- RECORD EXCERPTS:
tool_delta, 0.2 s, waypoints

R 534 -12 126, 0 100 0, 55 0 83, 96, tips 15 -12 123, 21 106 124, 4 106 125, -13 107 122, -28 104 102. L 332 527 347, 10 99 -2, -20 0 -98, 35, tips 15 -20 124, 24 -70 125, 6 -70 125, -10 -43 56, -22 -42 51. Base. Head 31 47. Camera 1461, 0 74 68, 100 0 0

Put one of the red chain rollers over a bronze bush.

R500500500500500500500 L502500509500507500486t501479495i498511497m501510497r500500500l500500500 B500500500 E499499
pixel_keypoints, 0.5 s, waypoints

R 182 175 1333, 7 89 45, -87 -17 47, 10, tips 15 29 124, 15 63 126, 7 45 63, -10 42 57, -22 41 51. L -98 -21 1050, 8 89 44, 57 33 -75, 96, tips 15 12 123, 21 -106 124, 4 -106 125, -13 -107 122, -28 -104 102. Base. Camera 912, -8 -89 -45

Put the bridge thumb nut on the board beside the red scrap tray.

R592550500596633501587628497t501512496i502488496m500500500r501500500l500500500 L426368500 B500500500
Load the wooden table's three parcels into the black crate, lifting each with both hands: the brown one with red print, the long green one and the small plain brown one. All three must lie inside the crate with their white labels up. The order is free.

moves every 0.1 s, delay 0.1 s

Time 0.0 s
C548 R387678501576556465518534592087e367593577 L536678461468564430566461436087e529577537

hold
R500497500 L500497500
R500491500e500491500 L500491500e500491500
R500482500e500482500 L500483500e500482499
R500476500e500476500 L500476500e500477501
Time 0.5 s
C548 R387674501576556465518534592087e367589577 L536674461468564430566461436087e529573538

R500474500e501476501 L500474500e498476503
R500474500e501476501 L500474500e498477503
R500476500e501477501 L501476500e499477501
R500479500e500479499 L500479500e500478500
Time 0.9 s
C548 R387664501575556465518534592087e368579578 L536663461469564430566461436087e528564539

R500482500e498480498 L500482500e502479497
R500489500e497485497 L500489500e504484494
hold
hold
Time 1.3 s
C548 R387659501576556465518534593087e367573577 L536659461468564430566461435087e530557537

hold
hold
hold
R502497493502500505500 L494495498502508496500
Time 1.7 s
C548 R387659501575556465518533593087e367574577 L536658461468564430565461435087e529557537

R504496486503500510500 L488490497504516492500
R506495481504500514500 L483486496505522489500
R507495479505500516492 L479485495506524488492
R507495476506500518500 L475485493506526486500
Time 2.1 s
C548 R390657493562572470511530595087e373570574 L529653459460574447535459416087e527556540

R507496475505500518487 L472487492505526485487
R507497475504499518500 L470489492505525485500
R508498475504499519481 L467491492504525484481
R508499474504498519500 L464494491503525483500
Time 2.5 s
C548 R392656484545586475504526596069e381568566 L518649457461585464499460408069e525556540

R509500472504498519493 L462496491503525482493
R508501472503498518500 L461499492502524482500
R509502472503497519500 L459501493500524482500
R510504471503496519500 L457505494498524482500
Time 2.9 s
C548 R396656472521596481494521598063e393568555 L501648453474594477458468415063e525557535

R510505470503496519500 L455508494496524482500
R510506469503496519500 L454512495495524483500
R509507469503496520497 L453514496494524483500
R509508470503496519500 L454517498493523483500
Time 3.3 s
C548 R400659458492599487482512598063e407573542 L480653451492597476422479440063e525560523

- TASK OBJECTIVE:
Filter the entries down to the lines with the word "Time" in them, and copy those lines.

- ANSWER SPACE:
Time 0.0 s
Time 0.5 s
Time 0.9 s
Time 1.3 s
Time 1.7 s
Time 2.1 s
Time 2.5 s
Time 2.9 s
Time 3.3 s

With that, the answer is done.